I knew her mother was buried there, and I knew she wanted, more than anything, to say the goodbye she never got to say.

“I’ll get Sal to set it all up for you. I’ve got a plane, and a security guy who can take you the whole way.”

“No,” she said. “It’s fine, I can go myself.”

But I turned to her, taking her face in mine. Now that the idea had taken hold, I didn’t want to let it go. “Please. Let me do this, Winona. I feel like I haven’t done more than one good thing for you.”

“One thing!” She laughed, and now she really was crying now. “You’ve swept me off my feet Mitchell. Shown me princes do exist.”
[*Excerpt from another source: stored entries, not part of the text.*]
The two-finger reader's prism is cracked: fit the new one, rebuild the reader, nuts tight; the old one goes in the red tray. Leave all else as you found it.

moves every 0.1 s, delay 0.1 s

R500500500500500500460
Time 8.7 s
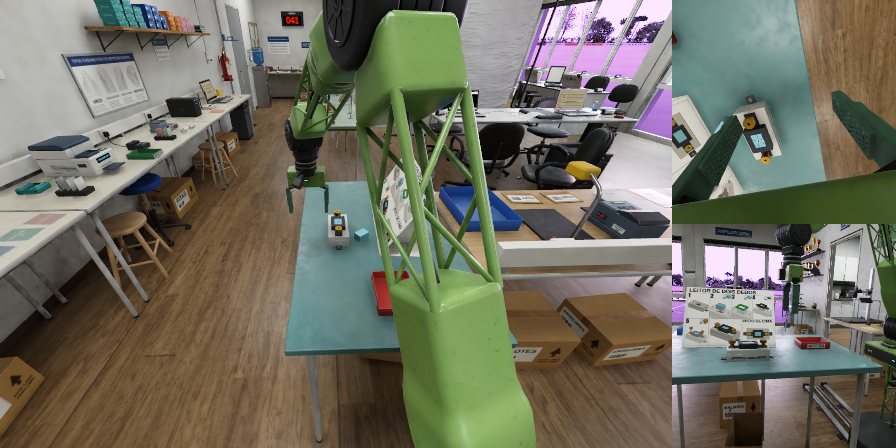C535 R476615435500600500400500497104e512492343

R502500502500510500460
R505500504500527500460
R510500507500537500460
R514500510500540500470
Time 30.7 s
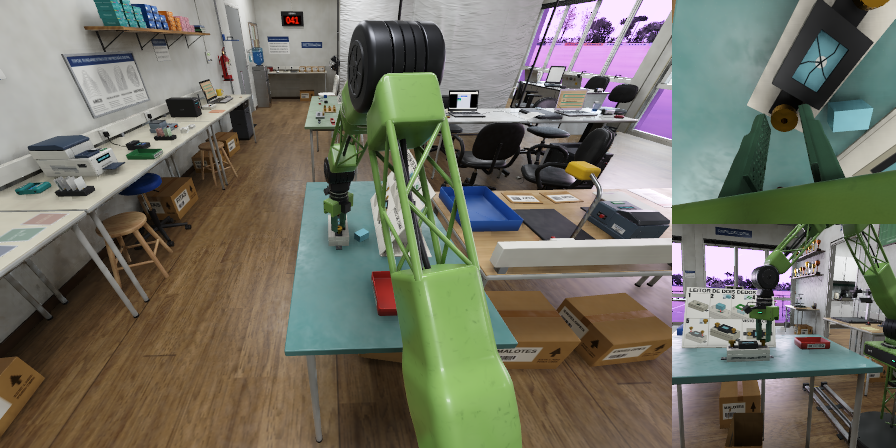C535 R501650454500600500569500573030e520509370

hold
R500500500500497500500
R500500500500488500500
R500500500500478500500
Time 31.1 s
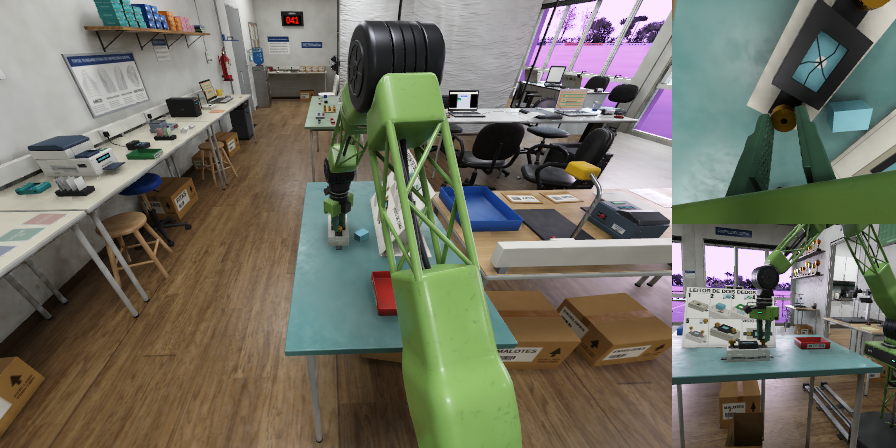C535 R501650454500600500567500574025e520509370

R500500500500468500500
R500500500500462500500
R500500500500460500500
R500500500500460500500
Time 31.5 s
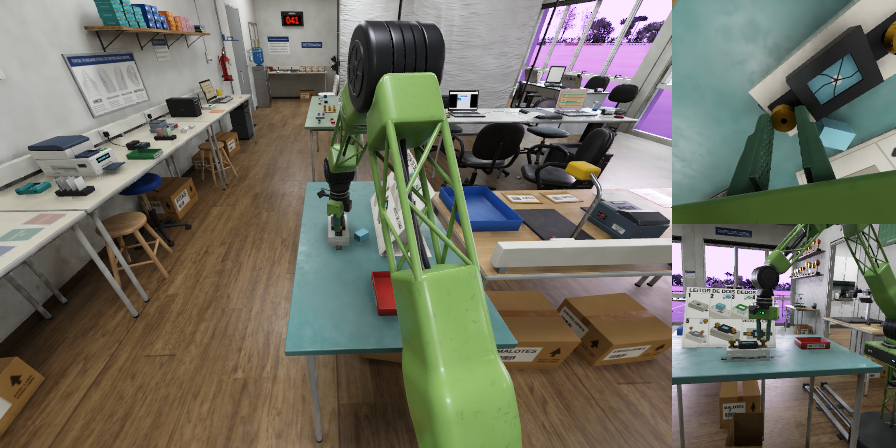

I crushed her to me then, kissing her head and inhaling her scent and wanting to give her all the promises in the world about staying and making her my princess.

But then her lips were on mine and I forgot everything except the feel of her fitting so right in my arms.

Before we got in the car she pulled out her phone and took a photo of us, smiling, happy, together. “I’ll need proof to remember it happened,” she said.

“You can show them, I don’t mind,” I winked.

She threw her head back and laughed. She’d told me all about her friends, Cher and Sarah. How they’d been the ones to encourage her to come back to me when I’d been such an ogre. She’d told me how Cher was the one she was going to have take over her business, and how Sarah had stood up to her boss because she believed in what Winona was doing.

“I still say her boss is in love with her,” I said. “He’s just fighting it. Pulling her pigtails because he doesn’t know what else to do.”

Winona tucked her phone back in her pocket, looking skeptical.

I reached over and tugged gently on a strand of her hair. “See?”

And when she laughed, it was the most beautiful sound I’d ever heard.

We were almost at the cafe when the car in front of us slammed on its brakes, making both of us gasp. I slammed on my own brakes so as not to rear end them, my hand on Winona’s chest in an instinctive and completely useless move, given she was already wearing her seatbelt.

“What the fuck?” I exclaimed, laying on the horn.

“Mitch, wait,” Winona said, her brows bunching. “I think”— but she cut herself off as the driver’s side door opened.

A man got out—a big man. He had a beard, and wore a good suit. He was squinting as he walked back toward us.

Then my stomach lurched.

It was my brother.

I got out of the car. “Blake.”

He visibly relaxed. “Oh good. I was worried I was going to be pissing some random dickhead off.”